Letters to My Son: Letter 1
On Lecturing
My son,
You know I love to go on a good lecturing rant.
Especially when you're stuck with me in the car or at the Shabbos table. There's nothing quite like it.
I have to say, you have been so respectful about it. I know sometimes (most times) it's too much, and I just go on and on and on.
I do believe the things I tell you.
I am learning, perhaps too late, that it doesn't matter if I am right or have good ideas.
No one wants to hear a lecture.
Unless they signed up for it. Unless they chose to go.
That is the only scenario where a lecture is appropriate. And even then the lecturer better know their audience.
I think that also, as my son, you watch me and analyze what I do.
And you see a disparity. A crack, or many cracks, in the porcelain facade I put up.
And the lecture, the authority that demands respect, falls flat in the face of the things I tell you.
Truth is, as you get older, I imagine you see this with many adults.
Your rebbe with his perfect scraggly beard. He says something or does something that flies in the face of what they told you is important.
As a kid, I saw all adults as these perfect beings. As I got older and better at seeing the world, I began to see their humanity. It would burst forth at times, like a volcano erupting.
Cracks, even small cracks, appeared and ruined the perfect vision I had held for them.
When I first noticed this, it was unsettling.

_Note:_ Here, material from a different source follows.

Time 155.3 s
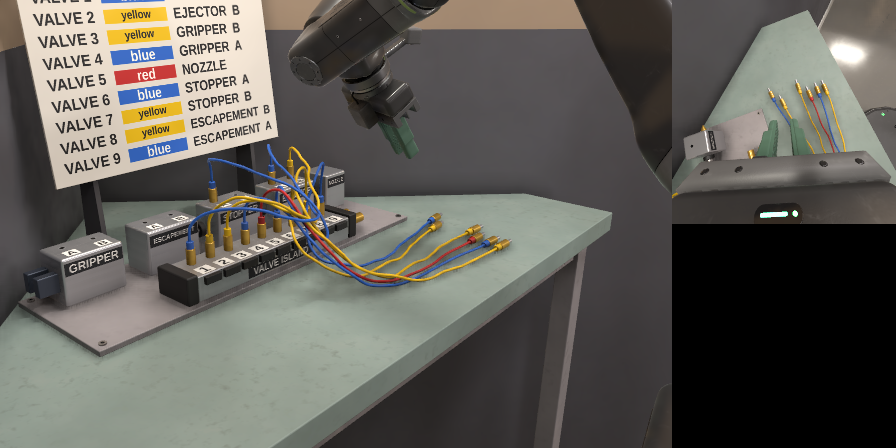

So why would I think you wouldn't notice this about me too?
And so, I lecture, assuming I am setting the perfect chessboard, all the pieces ready and waiting to be played.
I pull myself together as if I am bringing you the word of God himself, like Moses with the tablets.
But unlike Moshe Rabbeinu, my flaws are quite easy to spot. And as you grew up, you began to see them.
I don't even mean to be talking bad about myself; it is just that I am human. Your mother is human. Your rebbeim, human.
All the adults in your life are human and make mistakes.
Your rebbeim and teachers, the good ones, the supposedly good ones, and the bad ones. Even the clueless ones. All human.
As a teenager, this comes hurtling into stark reality.
I can't even imagine what that feels like for you.
I remember what it was like for me, kind of. I don't remember the feeling of it.
And as a human, I made myself believe that you wouldn't see it.
Truth is, I thought this would be an apology of sorts, yet it is something else also.
I am coming to terms with the idea that it's actually ok. It's normal for you to be shaken by the contrast, and normal for me to want to guide you, however imperfectly.
And I hope that as you grow, you realize that while I have many faults, you are also young and learning to find the truth for yourself. Maybe you will learn to see that in your judgment of me, your mother, your rebbeim, or even Hashem, you are human too. With flaws of your own.
So why am I writing this?
Why am I publishing this personal and obvious lecture on a platform online? Aside from my somewhat narcissistic tendency to share these thoughts with the world?
The truth is I still want to lecture you. I want to shout from the rooftops, yell into the ether. I want the world, and mainly you, my captive audience, to hear me, to see me.
I am tragically human.
I’m learning, though.
And I realize that lecturing you about my thoughts on life or the real meaning of what it is to be a man doesn't really work.
When we are together, talking or hanging out, I’m learning that all you ever really wanted was time together, not to attend another mussar shmooze.
But I still like lecturing.
I can't help it.
So, a compromise.
Anytime I have a good lecture brewing, and I feel the need to dump it on you like a bucket of ice water, I’m just going to write it out here.
As a letter to you. To your brothers as well. Maybe even your sister.
I’m better at preaching to men, so it’s going to be mainly directed to you and your brothers.
(Maybe others online will read it too and think that I'm so honest in my writing and that I'm so deep and introspective and raw, writing to my kids about my thoughts and feelings, and they'll subscribe and maybe even upgrade to paid. Please Hashem.)
Read it if you choose to, or don't. Either is fine.
I’ll have gotten it out of my system.
And so when we are together spending time, we can just be together.
Love,
Your father, who loves you more than he understands.
P.S. When we do hang out next, I start lecturing you anyway. Please feel free to tell me, “Tatty, just put it on your blog!”
I won't get offended, I promise. I’m mostly just excited to hang out!